Statistical Properties of X-Ray Bursts from SGR J1935+2154 Detected by Insight-HXMT

TL;DR

This study analyzes the statistical properties of 75 X-ray bursts from magnetar SGR J1935+2154, revealing power-law distributions consistent with self-organizing criticality, across different energy bands, supporting a magnetic reconnection origin.

Contribution

It applies power-law modeling to burst distributions, confirming self-organizing criticality in magnetar X-ray bursts and exploring energy band invariance, which advances understanding of burst mechanisms.

Findings

Power-law distributions fit the burst parameters well.

No significant evolution of distributions across energy bands.
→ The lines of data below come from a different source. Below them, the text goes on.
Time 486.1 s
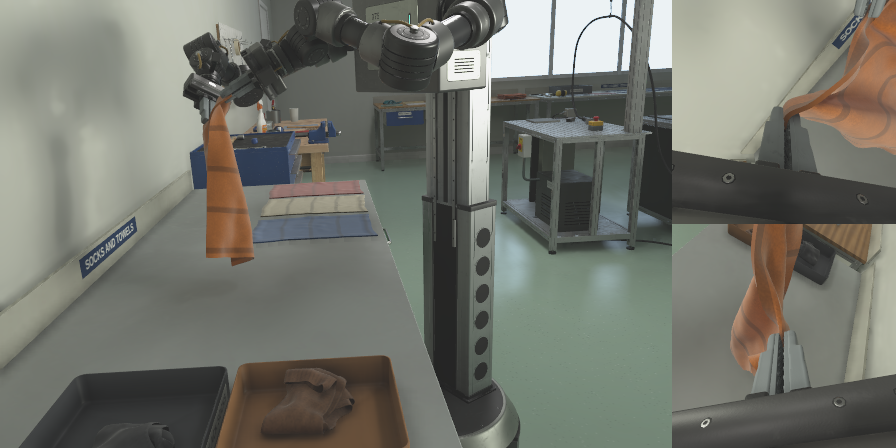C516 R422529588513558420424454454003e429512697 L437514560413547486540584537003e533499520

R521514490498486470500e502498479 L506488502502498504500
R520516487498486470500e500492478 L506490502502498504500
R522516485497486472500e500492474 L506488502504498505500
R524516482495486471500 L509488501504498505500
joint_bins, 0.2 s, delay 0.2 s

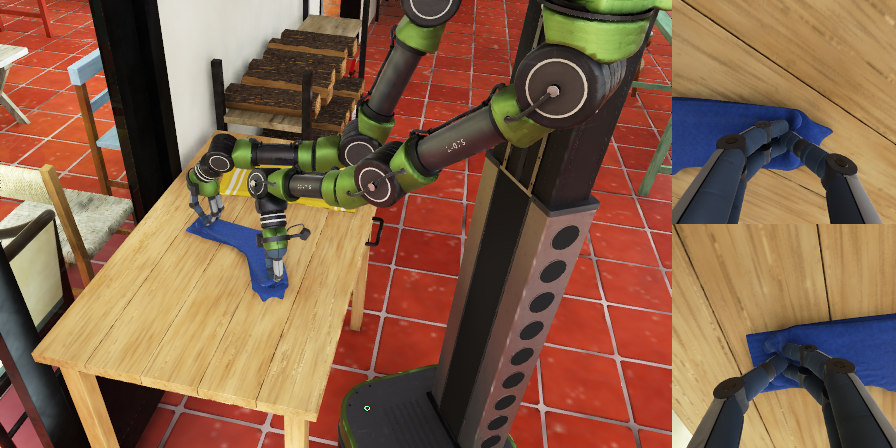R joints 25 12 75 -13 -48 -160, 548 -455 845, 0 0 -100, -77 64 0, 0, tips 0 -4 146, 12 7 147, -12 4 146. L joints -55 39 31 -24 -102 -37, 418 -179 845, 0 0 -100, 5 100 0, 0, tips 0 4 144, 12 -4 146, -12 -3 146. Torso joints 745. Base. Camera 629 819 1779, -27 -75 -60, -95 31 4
Supports magnetic reconnection as the burst origin.

Abstract

As one class of the most important objects in the universe, magnetars can produce a lot of different frequency bursts including X-ray bursts. In \cite{2022ApJS..260...24C}, 75 X-ray bursts produced by magnetar SGR J1935+2154 during an active period in 2020 are published, including the duration and net photon counts of each burst, and waiting time based on the trigger time difference. In this paper, we utilize the power-law model, $dN(x)/dx\propto (x+x_0)^{-\alpha_x}$, to fit the cumulative distributions of these parameters. It can be found that all the cumulative distributions can be well fitted, which can be interpreted by a self-organizing criticality theory. Furthermore, we check whether this phenomenon still exist in different energy bands and find that there is no obvious evolution. These findings further confirm that the X-ray bursts from magnetars are likely to be generated by some self-organizing critical process, which can be explained by a possible magnetic reconnection scenario in magnetars.